Lawyers against reparation may require that we establish a case that we are worse off as descendants of slaves and indentured labourers in a country foreign to our ancestors. This will be a daunting task. I have often wondered what my life would be like if my Portuguese ancestors had remained in Madeira. Unless we are able to trace our ancestry and find our relatives in Africa, Madeira, and India we will not be able to make the necessary economic comparisons. And if we were able to establish these comparisons, what if we ended up being better off? Where does that leave the reparation issue? And for those of us of the diaspora who have migrated abroad and have made lives and begat descendants overseas, are we still part and parcel of the reparation debate?
In some respects, slavery, indentureship, genocide and deportation are all unfortunate facts of history. Our ancestors who endured them were terribly wronged, but no amount of reparation could reverse history or heal the pain they endured. History is not a place that we can visit and correct wrongs. Most acts of reparation have been symbolic or mere apologies and have no monetary value or compensation aspects.

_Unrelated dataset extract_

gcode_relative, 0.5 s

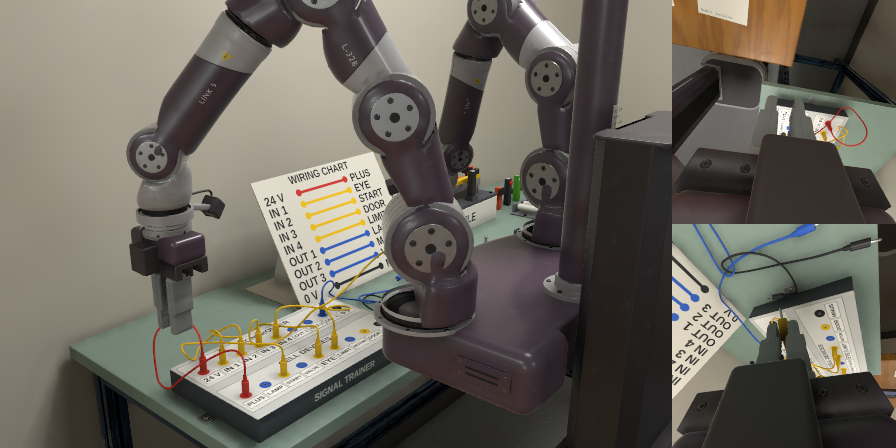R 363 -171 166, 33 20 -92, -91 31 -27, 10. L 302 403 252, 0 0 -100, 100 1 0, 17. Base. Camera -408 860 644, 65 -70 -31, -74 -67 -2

They were done at times when it was the âpolitically correctâ thing to do and probably brought more sympathy to the politicians who made them rather than to those who were wronged. In other words, we are being used yet again.
History is part fact and part story, we are at the mercy of the biases of those who write history and our task is to clearly separate the facts from the stories. Also, we cannot judge acts in history, atrocious though they may be, by the mores, values and legal standards of today. History has to be judged in its proper context. The fact remains that we, the descendants of slaves and indentured labourers, have been given opportunities and many of us have done remarkably well. We have taken our place on the world stage as equals in almost every field of endeavour and that in itself is reparation. We have accomplished self-reparation!
History is full of atrocities and slavery is but one. The feudal system in Britain was slavery of sorts. The numerous wars of history have resulted in homelands and property being lost and people left in exile and as refugees in foreign lands. Even today, there is genocide in Syria and child labour camps in many countries. Many people do not have a homeland. If all these affected peoples were to fight the reparation battles, there will not be enough money to compensate us all. What is the time limitation on these reparation battles? How far in history can we go back with claims for reparation? At some point in time we have to forget the atrocities of history and stop being slaves to the slavery and indentured labourers enigmas. Let us cease putting prices on the heads of our ancestors. But, I believe that we can and should establish strong cases to improve our physical, social and economic infrastructure if only in recognition that the colonies contributed immensely to the economic foundations of Europe during colonial times; and seek justice for the genocide and deportation and exile of our Carib brothers and sisters. I want no part of token apologies for slavery and the Indentureship programs.